Hierarchical Clustering – Agglomerative vs Divisive Methods Explained in Machine Learning
Hierarchical Clustering – Agglomerative vs Divisive Methods Explained
Hierarchical clustering is an unsupervised learning method that builds a tree-like structure of clusters. Unlike K-Means, it does not require specifying the number of clusters in advance.
Instead, it creates a hierarchy of nested clusters that can be visualized using a dendrogram.
1. Core Idea of Hierarchical Clustering
Hierarchical clustering creates clusters by either:
- Starting with individual points and merging them (Agglomerative)
- Starting with one cluster and splitting it (Divisive)
The result is a hierarchical tree structure.
2. Agglomerative Clustering (Bottom-Up)
Agglomerative clustering begins with each data point as its own cluster.
Process:
1. Start with N clusters (each point) 2. Compute distance between clusters 3. Merge closest two clusters 4. Repeat until one cluster remains
This is the most commonly used hierarchical approach.
3. Divisive Clustering (Top-Down)
Divisive clustering starts with all points in one cluster.
Process:
1. Start with single cluster 2. Split cluster into two 3. Recursively split sub-clusters
Divisive methods are computationally expensive and less commonly used.
4. Distance Between Clusters (Linkage Criteria)
Key challenge: defining distance between clusters.
Single Linkage
Distance between closest points of two clusters.
Complete Linkage
Distance between farthest points.
Average Linkage
Average distance between all points.
Ward’s Method
Minimizes increase in variance when merging clusters.
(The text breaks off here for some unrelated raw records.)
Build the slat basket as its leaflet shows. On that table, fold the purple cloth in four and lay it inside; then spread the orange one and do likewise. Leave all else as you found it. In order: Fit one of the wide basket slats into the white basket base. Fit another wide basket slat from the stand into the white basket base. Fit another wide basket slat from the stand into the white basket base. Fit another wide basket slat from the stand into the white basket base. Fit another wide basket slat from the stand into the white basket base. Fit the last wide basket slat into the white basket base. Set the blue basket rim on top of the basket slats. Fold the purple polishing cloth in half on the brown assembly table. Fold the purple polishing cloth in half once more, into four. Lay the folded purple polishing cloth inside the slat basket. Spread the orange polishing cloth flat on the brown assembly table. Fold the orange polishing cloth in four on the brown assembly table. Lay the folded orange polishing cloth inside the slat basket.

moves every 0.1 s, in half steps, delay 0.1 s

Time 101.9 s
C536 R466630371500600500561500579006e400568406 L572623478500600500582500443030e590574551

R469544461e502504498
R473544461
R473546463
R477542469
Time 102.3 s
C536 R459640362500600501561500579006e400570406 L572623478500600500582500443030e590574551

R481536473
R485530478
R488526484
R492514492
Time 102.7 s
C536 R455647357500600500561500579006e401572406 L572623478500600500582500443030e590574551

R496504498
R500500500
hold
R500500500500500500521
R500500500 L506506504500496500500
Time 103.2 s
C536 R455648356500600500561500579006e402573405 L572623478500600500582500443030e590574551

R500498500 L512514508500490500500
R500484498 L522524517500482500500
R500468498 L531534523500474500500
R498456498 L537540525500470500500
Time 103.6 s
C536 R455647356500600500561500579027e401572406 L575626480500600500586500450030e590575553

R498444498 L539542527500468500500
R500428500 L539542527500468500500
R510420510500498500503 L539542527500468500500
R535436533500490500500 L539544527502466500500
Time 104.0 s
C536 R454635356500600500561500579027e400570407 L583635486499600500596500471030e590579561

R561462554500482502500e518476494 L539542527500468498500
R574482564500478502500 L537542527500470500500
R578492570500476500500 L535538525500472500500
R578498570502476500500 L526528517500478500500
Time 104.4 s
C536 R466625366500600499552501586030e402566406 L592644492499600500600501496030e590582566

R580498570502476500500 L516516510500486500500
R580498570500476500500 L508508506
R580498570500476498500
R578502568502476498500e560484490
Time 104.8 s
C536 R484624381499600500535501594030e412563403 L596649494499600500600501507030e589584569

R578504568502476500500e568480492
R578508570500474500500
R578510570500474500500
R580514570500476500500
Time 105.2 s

5. Dendrogram Visualization
A dendrogram is a tree diagram that shows how clusters are merged or split.
Vertical axis:
- Represents distance between merged clusters
Cutting dendrogram at a certain height determines number of clusters.
6. Choosing Number of Clusters
Unlike K-Means, hierarchical clustering does not require K initially.
Cluster count is determined by cutting dendrogram at chosen threshold.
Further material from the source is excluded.